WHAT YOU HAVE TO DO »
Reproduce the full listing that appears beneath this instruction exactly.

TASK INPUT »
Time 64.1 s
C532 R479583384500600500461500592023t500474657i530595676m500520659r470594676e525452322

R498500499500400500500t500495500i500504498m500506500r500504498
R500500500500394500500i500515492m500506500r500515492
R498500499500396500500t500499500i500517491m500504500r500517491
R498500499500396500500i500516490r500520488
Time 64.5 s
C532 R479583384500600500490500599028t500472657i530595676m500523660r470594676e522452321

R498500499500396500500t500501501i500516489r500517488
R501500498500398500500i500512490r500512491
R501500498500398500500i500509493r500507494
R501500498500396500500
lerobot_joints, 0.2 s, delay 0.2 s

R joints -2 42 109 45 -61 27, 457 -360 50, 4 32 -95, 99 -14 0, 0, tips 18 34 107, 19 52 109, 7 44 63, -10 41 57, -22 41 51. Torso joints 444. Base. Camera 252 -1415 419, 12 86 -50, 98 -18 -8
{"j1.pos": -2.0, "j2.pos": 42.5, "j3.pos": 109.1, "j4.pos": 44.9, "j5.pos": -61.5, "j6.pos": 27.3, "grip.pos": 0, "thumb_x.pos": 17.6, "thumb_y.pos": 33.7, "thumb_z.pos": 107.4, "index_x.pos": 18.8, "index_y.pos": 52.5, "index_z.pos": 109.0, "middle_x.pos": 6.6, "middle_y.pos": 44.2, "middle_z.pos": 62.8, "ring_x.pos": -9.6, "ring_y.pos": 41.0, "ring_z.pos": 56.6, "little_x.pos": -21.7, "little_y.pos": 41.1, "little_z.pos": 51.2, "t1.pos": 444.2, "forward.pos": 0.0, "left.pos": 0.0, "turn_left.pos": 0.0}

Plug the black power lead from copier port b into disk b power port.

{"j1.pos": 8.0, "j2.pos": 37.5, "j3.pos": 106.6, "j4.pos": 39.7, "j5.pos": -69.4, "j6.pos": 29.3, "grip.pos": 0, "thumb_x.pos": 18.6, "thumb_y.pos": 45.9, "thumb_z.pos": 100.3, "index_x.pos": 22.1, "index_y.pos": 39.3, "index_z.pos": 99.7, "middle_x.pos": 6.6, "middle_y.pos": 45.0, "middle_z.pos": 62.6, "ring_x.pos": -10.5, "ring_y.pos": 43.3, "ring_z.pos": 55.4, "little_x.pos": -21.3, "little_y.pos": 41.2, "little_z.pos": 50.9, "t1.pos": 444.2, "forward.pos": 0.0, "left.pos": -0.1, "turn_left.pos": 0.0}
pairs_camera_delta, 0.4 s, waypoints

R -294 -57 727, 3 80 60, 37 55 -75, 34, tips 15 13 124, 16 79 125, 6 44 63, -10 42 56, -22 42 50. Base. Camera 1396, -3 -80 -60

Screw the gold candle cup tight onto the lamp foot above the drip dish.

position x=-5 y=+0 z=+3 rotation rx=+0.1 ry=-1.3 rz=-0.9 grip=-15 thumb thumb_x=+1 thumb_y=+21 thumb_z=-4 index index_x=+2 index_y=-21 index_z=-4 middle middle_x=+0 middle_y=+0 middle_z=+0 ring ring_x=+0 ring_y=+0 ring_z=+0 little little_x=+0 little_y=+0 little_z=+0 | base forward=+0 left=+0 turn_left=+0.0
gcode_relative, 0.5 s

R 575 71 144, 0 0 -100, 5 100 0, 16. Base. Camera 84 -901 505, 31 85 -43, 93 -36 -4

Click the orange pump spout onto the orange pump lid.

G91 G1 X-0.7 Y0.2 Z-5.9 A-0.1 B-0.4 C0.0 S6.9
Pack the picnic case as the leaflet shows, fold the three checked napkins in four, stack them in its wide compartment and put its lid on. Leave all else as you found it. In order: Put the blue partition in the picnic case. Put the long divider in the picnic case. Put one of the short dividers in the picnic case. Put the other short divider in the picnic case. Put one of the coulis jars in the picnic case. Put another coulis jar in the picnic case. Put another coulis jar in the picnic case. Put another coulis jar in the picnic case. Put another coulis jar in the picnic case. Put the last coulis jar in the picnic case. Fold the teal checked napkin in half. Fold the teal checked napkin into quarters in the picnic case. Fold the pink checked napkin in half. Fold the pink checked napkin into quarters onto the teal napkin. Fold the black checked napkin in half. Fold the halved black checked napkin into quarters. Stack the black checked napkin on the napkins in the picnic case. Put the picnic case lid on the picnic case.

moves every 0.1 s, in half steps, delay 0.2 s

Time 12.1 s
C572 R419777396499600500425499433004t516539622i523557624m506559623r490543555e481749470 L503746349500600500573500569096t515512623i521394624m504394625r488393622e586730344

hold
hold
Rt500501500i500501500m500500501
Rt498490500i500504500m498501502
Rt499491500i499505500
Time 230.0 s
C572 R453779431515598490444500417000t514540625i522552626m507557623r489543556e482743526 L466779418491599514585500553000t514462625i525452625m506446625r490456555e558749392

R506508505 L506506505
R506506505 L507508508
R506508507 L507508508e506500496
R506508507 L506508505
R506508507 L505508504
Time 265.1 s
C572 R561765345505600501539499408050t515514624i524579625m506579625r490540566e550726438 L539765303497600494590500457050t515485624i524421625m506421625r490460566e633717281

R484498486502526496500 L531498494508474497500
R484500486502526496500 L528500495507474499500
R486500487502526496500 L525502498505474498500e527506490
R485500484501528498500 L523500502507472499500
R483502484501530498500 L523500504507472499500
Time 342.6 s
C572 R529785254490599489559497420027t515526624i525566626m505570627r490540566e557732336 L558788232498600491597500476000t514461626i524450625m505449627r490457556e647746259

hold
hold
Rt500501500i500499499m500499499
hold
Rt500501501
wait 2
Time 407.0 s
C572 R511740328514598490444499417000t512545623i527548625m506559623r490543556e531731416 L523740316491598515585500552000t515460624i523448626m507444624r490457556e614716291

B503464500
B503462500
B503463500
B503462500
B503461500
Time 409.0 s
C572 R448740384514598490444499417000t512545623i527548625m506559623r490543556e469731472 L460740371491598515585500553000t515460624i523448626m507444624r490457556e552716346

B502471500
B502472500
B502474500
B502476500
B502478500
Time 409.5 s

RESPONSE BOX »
Time 64.1 s
C532 R479583384500600500461500592023t500474657i530595676m500520659r470594676e525452322

R498500499500400500500t500495500i500504498m500506500r500504498
R500500500500394500500i500515492m500506500r500515492
R498500499500396500500t500499500i500517491m500504500r500517491
R498500499500396500500i500516490r500520488
Time 64.5 s
C532 R479583384500600500490500599028t500472657i530595676m500523660r470594676e522452321

R498500499500396500500t500501501i500516489r500517488
R501500498500398500500i500512490r500512491
R501500498500398500500i500509493r500507494
R501500498500396500500
lerobot_joints, 0.2 s, delay 0.2 s

R joints -2 42 109 45 -61 27, 457 -360 50, 4 32 -95, 99 -14 0, 0, tips 18 34 107, 19 52 109, 7 44 63, -10 41 57, -22 41 51. Torso joints 444. Base. Camera 252 -1415 419, 12 86 -50, 98 -18 -8
{"j1.pos": -2.0, "j2.pos": 42.5, "j3.pos": 109.1, "j4.pos": 44.9, "j5.pos": -61.5, "j6.pos": 27.3, "grip.pos": 0, "thumb_x.pos": 17.6, "thumb_y.pos": 33.7, "thumb_z.pos": 107.4, "index_x.pos": 18.8, "index_y.pos": 52.5, "index_z.pos": 109.0, "middle_x.pos": 6.6, "middle_y.pos": 44.2, "middle_z.pos": 62.8, "ring_x.pos": -9.6, "ring_y.pos": 41.0, "ring_z.pos": 56.6, "little_x.pos": -21.7, "little_y.pos": 41.1, "little_z.pos": 51.2, "t1.pos": 444.2, "forward.pos": 0.0, "left.pos": 0.0, "turn_left.pos": 0.0}

Plug the black power lead from copier port b into disk b power port.

{"j1.pos": 8.0, "j2.pos": 37.5, "j3.pos": 106.6, "j4.pos": 39.7, "j5.pos": -69.4, "j6.pos": 29.3, "grip.pos": 0, "thumb_x.pos": 18.6, "thumb_y.pos": 45.9, "thumb_z.pos": 100.3, "index_x.pos": 22.1, "index_y.pos": 39.3, "index_z.pos": 99.7, "middle_x.pos": 6.6, "middle_y.pos": 45.0, "middle_z.pos": 62.6, "ring_x.pos": -10.5, "ring_y.pos": 43.3, "ring_z.pos": 55.4, "little_x.pos": -21.3, "little_y.pos": 41.2, "little_z.pos": 50.9, "t1.pos": 444.2, "forward.pos": 0.0, "left.pos": -0.1, "turn_left.pos": 0.0}
pairs_camera_delta, 0.4 s, waypoints

R -294 -57 727, 3 80 60, 37 55 -75, 34, tips 15 13 124, 16 79 125, 6 44 63, -10 42 56, -22 42 50. Base. Camera 1396, -3 -80 -60

Screw the gold candle cup tight onto the lamp foot above the drip dish.

position x=-5 y=+0 z=+3 rotation rx=+0.1 ry=-1.3 rz=-0.9 grip=-15 thumb thumb_x=+1 thumb_y=+21 thumb_z=-4 index index_x=+2 index_y=-21 index_z=-4 middle middle_x=+0 middle_y=+0 middle_z=+0 ring ring_x=+0 ring_y=+0 ring_z=+0 little little_x=+0 little_y=+0 little_z=+0 | base forward=+0 left=+0 turn_left=+0.0
gcode_relative, 0.5 s

R 575 71 144, 0 0 -100, 5 100 0, 16. Base. Camera 84 -901 505, 31 85 -43, 93 -36 -4

Click the orange pump spout onto the orange pump lid.

G91 G1 X-0.7 Y0.2 Z-5.9 A-0.1 B-0.4 C0.0 S6.9
Pack the picnic case as the leaflet shows, fold the three checked napkins in four, stack them in its wide compartment and put its lid on. Leave all else as you found it. In order: Put the blue partition in the picnic case. Put the long divider in the picnic case. Put one of the short dividers in the picnic case. Put the other short divider in the picnic case. Put one of the coulis jars in the picnic case. Put another coulis jar in the picnic case. Put another coulis jar in the picnic case. Put another coulis jar in the picnic case. Put another coulis jar in the picnic case. Put the last coulis jar in the picnic case. Fold the teal checked napkin in half. Fold the teal checked napkin into quarters in the picnic case. Fold the pink checked napkin in half. Fold the pink checked napkin into quarters onto the teal napkin. Fold the black checked napkin in half. Fold the halved black checked napkin into quarters. Stack the black checked napkin on the napkins in the picnic case. Put the picnic case lid on the picnic case.

moves every 0.1 s, in half steps, delay 0.2 s

Time 12.1 s
C572 R419777396499600500425499433004t516539622i523557624m506559623r490543555e481749470 L503746349500600500573500569096t515512623i521394624m504394625r488393622e586730344

hold
hold
Rt500501500i500501500m500500501
Rt498490500i500504500m498501502
Rt499491500i499505500
Time 230.0 s
C572 R453779431515598490444500417000t514540625i522552626m507557623r489543556e482743526 L466779418491599514585500553000t514462625i525452625m506446625r490456555e558749392

R506508505 L506506505
R506506505 L507508508
R506508507 L507508508e506500496
R506508507 L506508505
R506508507 L505508504
Time 265.1 s
C572 R561765345505600501539499408050t515514624i524579625m506579625r490540566e550726438 L539765303497600494590500457050t515485624i524421625m506421625r490460566e633717281

R484498486502526496500 L531498494508474497500
R484500486502526496500 L528500495507474499500
R486500487502526496500 L525502498505474498500e527506490
R485500484501528498500 L523500502507472499500
R483502484501530498500 L523500504507472499500
Time 342.6 s
C572 R529785254490599489559497420027t515526624i525566626m505570627r490540566e557732336 L558788232498600491597500476000t514461626i524450625m505449627r490457556e647746259

hold
hold
Rt500501500i500499499m500499499
hold
Rt500501501
wait 2
Time 407.0 s
C572 R511740328514598490444499417000t512545623i527548625m506559623r490543556e531731416 L523740316491598515585500552000t515460624i523448626m507444624r490457556e614716291

B503464500
B503462500
B503463500
B503462500
B503461500
Time 409.0 s
C572 R448740384514598490444499417000t512545623i527548625m506559623r490543556e469731472 L460740371491598515585500553000t515460624i523448626m507444624r490457556e552716346

B502471500
B502472500
B502474500
B502476500
B502478500
Time 409.5 s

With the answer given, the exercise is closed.